The architectural primitive is this: every API key issued by the gateway is bound, at the moment of issuance, to a system prompt, a model allowlist, a team identity, and rate limits. That binding is not a configuration the team can override from the application. It is part of the credential. When the team makes a request, the gateway uses the key to look up the bound system prompt and injects it. The team's system message in the OpenAI payload is appended after, not in place of.

Why does this matter? Because it means use-case approval is technically enforced, not policy-enforced. A team that received a key to build an customer support assistant cannot turn around and use that key to build a code review bot. The system prompt will not let them. The model allowlist will not let them. If they need a code review bot, they need a new key, which means a new approval. The gateway scales the approval process — anyone can build, but within the guardrails the organization set.

Around that primitive, four more layers sit on every request:

  1. The bound system prompt is injected and the model allowlist is checked. Invalid key or unapproved model returns 403 immediately.

  2. A built-in regex DLP engine scans the incoming prompt. Three outcomes are configurable per category: block, redact, alert. No external service involved.

  3. Hybrid routing decides between on-premises (Ollama, vLLM) and cloud (OpenAI, Anthropic, Azure, Google). The team's data classification on the key is what decides — sensitive data never leaves the perimeter.

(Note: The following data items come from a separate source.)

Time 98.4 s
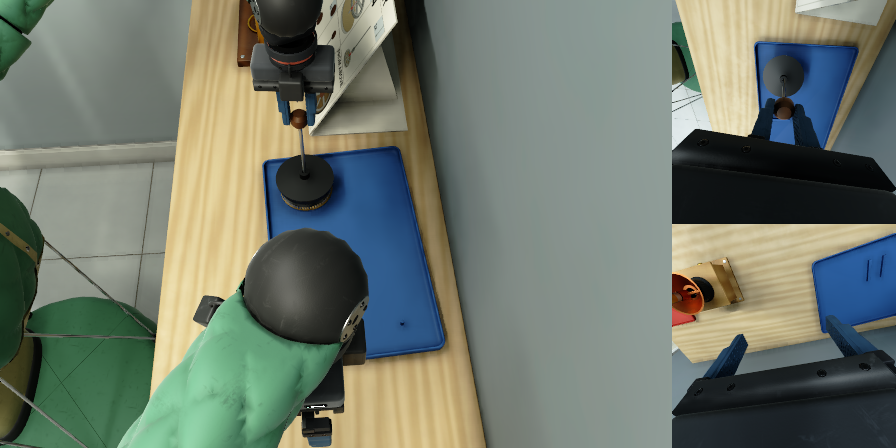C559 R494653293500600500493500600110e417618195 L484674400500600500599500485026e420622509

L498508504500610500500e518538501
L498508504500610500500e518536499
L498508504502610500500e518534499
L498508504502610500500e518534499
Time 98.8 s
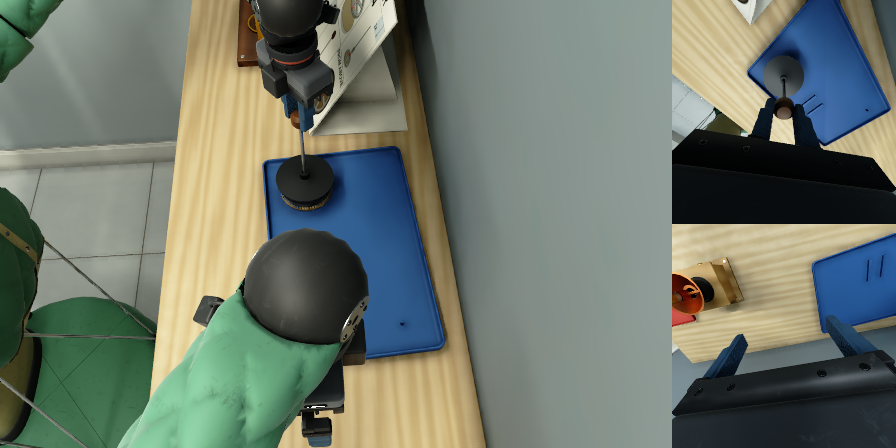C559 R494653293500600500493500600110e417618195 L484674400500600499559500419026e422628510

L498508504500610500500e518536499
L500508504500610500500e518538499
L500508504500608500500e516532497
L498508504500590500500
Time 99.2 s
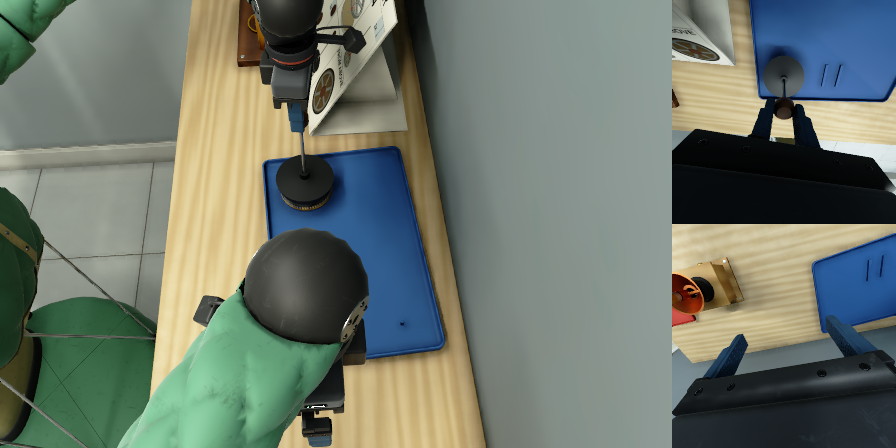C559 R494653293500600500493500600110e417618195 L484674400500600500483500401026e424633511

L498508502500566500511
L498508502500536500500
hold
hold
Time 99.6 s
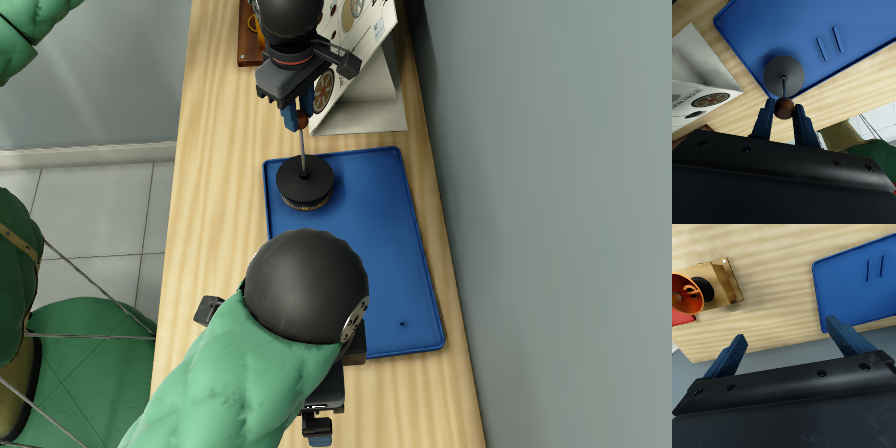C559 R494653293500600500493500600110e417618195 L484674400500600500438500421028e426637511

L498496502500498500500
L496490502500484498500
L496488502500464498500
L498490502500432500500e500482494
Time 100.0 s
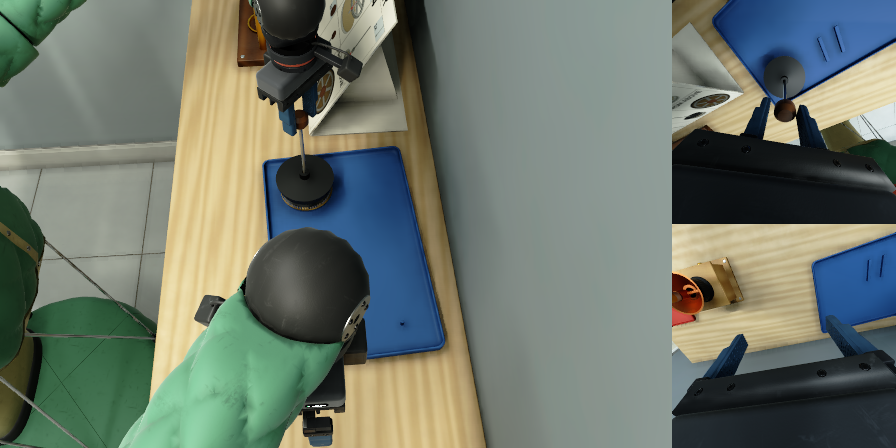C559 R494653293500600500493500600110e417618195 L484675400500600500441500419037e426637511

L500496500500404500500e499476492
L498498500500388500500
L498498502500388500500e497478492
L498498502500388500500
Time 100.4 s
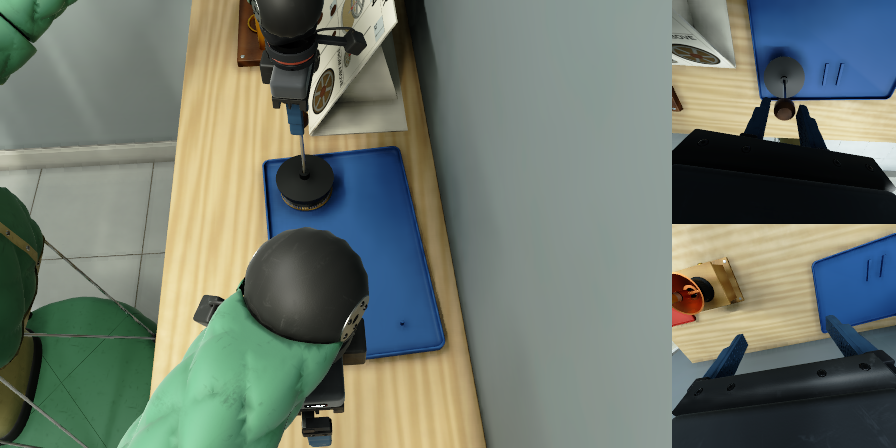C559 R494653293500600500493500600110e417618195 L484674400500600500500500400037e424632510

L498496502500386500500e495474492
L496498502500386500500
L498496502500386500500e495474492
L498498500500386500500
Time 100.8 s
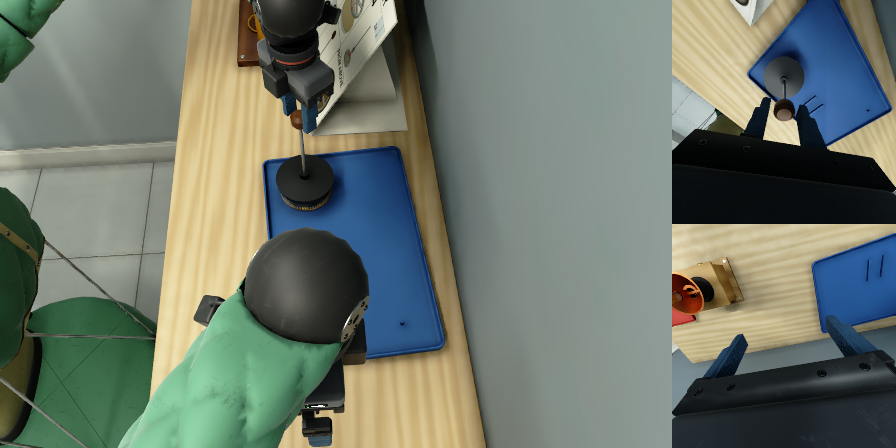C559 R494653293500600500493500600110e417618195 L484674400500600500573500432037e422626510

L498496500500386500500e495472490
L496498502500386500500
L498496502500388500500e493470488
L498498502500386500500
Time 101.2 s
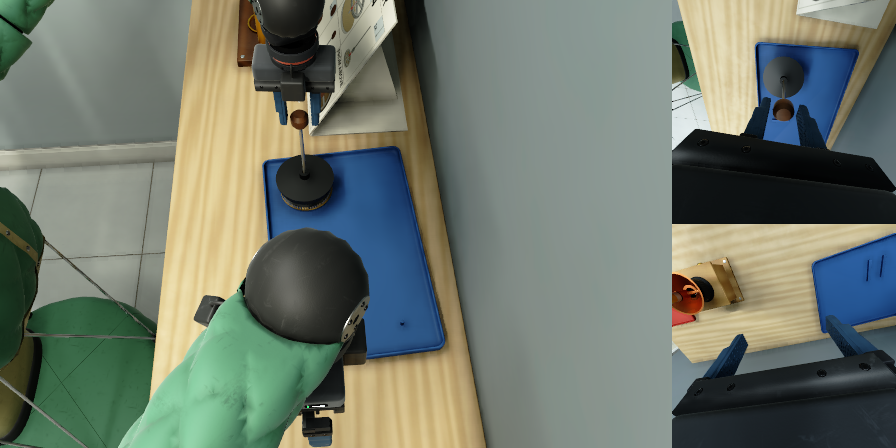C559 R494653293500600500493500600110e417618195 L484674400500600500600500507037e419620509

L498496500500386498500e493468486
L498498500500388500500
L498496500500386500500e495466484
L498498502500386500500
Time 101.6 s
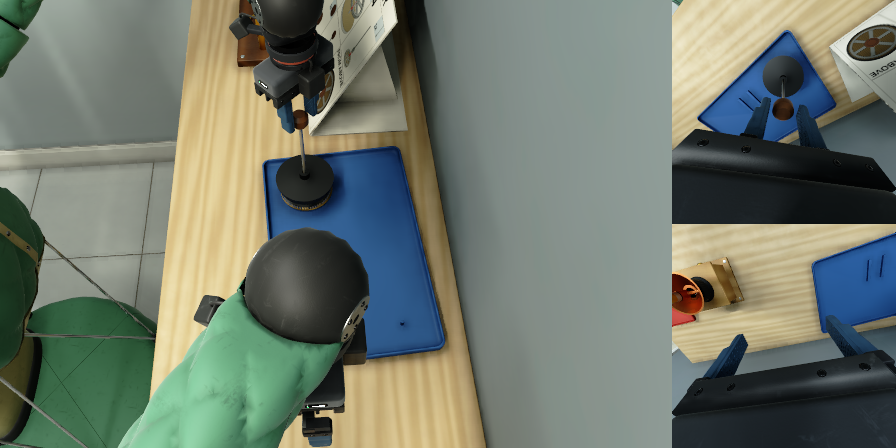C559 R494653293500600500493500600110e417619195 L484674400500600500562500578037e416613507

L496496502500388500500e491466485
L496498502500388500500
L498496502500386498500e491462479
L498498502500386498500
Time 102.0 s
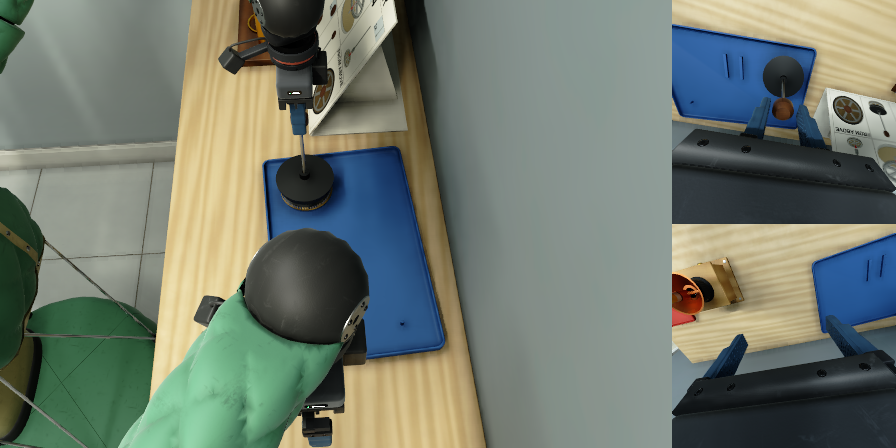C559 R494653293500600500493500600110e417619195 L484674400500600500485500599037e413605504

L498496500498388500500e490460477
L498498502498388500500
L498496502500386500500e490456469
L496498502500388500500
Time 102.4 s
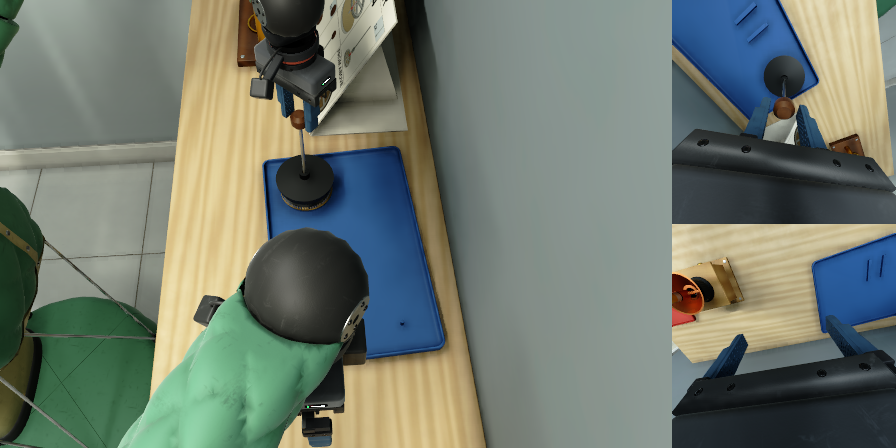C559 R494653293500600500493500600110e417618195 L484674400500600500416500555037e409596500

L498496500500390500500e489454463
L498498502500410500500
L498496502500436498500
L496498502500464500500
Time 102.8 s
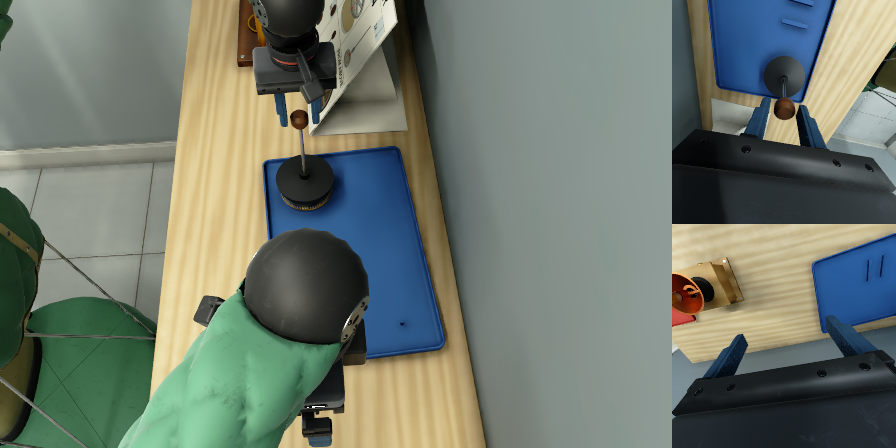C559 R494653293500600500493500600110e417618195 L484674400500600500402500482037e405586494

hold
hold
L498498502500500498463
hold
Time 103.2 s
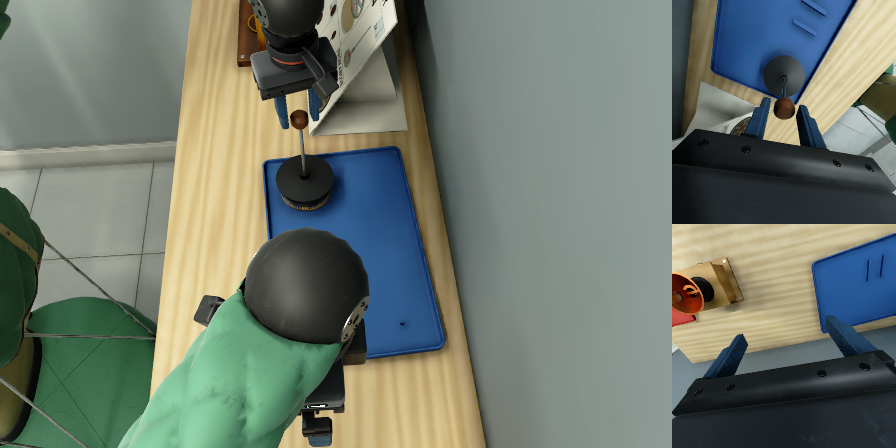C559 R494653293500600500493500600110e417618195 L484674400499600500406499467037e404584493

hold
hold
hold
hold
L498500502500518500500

  4. An append-only PostgreSQL audit log captures every request, including rejected ones. SHA-256 hashes of prompts and responses, never plaintext. Token count, latency, DLP outcome, HTTP status, team identity.

The fifth layer is response-side: DLP scan on the way back out, plus anomaly heuristics that webhook into a security pipeline.

A design decision worth dwelling on

The hash-not-plaintext choice in the audit log felt important to get right. The temptation, especially in a regulated environment, is to log everything — the prompt, the response, the timestamps — so you can reconstruct what happened. The problem is that "everything" includes whatever the employee typed, which often includes things the employee did not realise they typed. Customer names. Medical details. Things that should not exist in a database that the security team can query.

Hashes give you most of what you actually need. You can prove that a specific prompt was sent. You can hash-match across users and across time to detect reuse or exfiltration patterns. You cannot recover the plaintext, and that is the point. The privacy guarantee is by design, not by policy.

Quick start

I tried hard to make the first-five-minutes experience match the promise:

git clone https://github.com/synapse-ai-gateway/synapse-ai-gateway
cd synapse-ai-gateway
docker compose up -d

Every setting has a working default — that is the whole quick start for a local trial. Admin console at http://localhost:5173, gateway at http://localhost:8080. The full stack runs at ~113 MB at idle (backend 73 MB + postgres 32 MB + frontend 8 MB). The test suite has 97 tests at around 88% line coverage. The CI runs Bandit and Trivy on every push. GDPR, HIPAA, and PCI-DSS policy packs ship out of the box — one-click apply with pre-configured DLP patterns. Per-team spend attribution with budget alerts is built in.

What this is not

This is not a replacement for LiteLLM if you are routing millions of requests per day. It is not a replacement for an enterprise governance platform if you need SOC 2 attestation and 24/7 support. It is not magic. The controls are real, but the policy decisions — what counts as sensitive in your jurisdiction, which models you are willing to call — are still yours to make.

What it is, is the governance layer a small team can deploy before they are ready for enterprise tooling. That is the part of the curve I wanted to address.

If your organization is staring at the gap between shadow AI and the eighteen-month RFP, this is meant for you. The repo has issues open for additional DLP pattern packs, additional backend adapters, and a Helm chart. Contributions welcome.